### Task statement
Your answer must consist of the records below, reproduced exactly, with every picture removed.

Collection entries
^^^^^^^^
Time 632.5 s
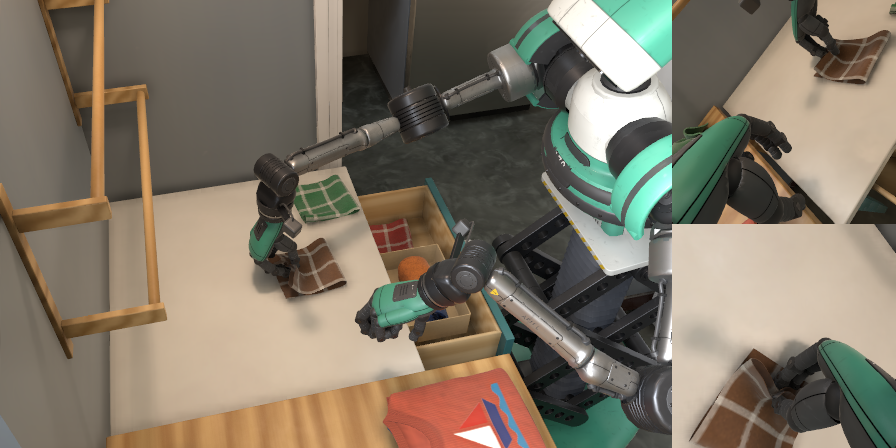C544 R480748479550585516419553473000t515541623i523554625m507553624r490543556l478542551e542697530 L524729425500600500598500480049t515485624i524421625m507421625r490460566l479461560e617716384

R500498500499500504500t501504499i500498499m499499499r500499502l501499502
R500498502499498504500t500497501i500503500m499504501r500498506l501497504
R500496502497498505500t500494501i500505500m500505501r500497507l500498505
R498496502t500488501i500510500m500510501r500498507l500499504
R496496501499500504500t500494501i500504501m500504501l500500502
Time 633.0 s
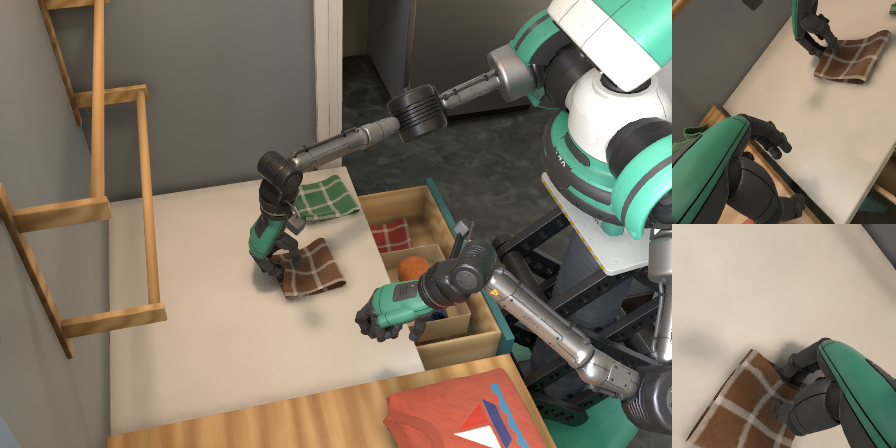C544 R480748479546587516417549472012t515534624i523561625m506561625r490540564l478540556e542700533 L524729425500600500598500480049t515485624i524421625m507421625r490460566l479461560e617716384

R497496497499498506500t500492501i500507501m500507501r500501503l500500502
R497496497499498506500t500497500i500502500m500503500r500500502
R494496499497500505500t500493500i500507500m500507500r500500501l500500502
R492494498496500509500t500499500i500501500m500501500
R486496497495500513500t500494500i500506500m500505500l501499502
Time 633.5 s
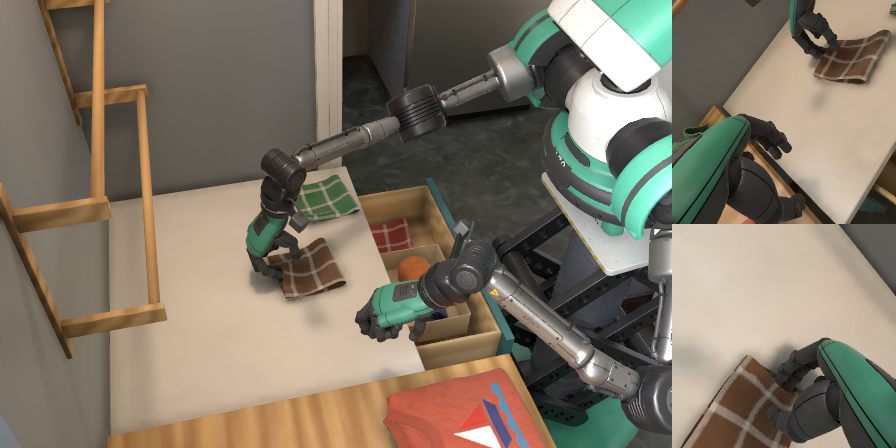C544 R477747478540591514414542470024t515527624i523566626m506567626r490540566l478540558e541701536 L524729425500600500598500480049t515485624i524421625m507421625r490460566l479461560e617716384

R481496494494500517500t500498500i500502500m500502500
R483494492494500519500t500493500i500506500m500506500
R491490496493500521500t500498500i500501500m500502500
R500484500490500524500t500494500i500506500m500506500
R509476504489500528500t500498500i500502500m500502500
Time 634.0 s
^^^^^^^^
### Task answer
Time 632.5 s
C544 R480748479550585516419553473000t515541623i523554625m507553624r490543556l478542551e542697530 L524729425500600500598500480049t515485624i524421625m507421625r490460566l479461560e617716384

R500498500499500504500t501504499i500498499m499499499r500499502l501499502
R500498502499498504500t500497501i500503500m499504501r500498506l501497504
R500496502497498505500t500494501i500505500m500505501r500497507l500498505
R498496502t500488501i500510500m500510501r500498507l500499504
R496496501499500504500t500494501i500504501m500504501l500500502
Time 633.0 s
C544 R480748479546587516417549472012t515534624i523561625m506561625r490540564l478540556e542700533 L524729425500600500598500480049t515485624i524421625m507421625r490460566l479461560e617716384

R497496497499498506500t500492501i500507501m500507501r500501503l500500502
R497496497499498506500t500497500i500502500m500503500r500500502
R494496499497500505500t500493500i500507500m500507500r500500501l500500502
R492494498496500509500t500499500i500501500m500501500
R486496497495500513500t500494500i500506500m500505500l501499502
Time 633.5 s
C544 R477747478540591514414542470024t515527624i523566626m506567626r490540566l478540558e541701536 L524729425500600500598500480049t515485624i524421625m507421625r490460566l479461560e617716384

R481496494494500517500t500498500i500502500m500502500
R483494492494500519500t500493500i500506500m500506500
R491490496493500521500t500498500i500501500m500502500
R500484500490500524500t500494500i500506500m500506500
R509476504489500528500t500498500i500502500m500502500
Time 634.0 s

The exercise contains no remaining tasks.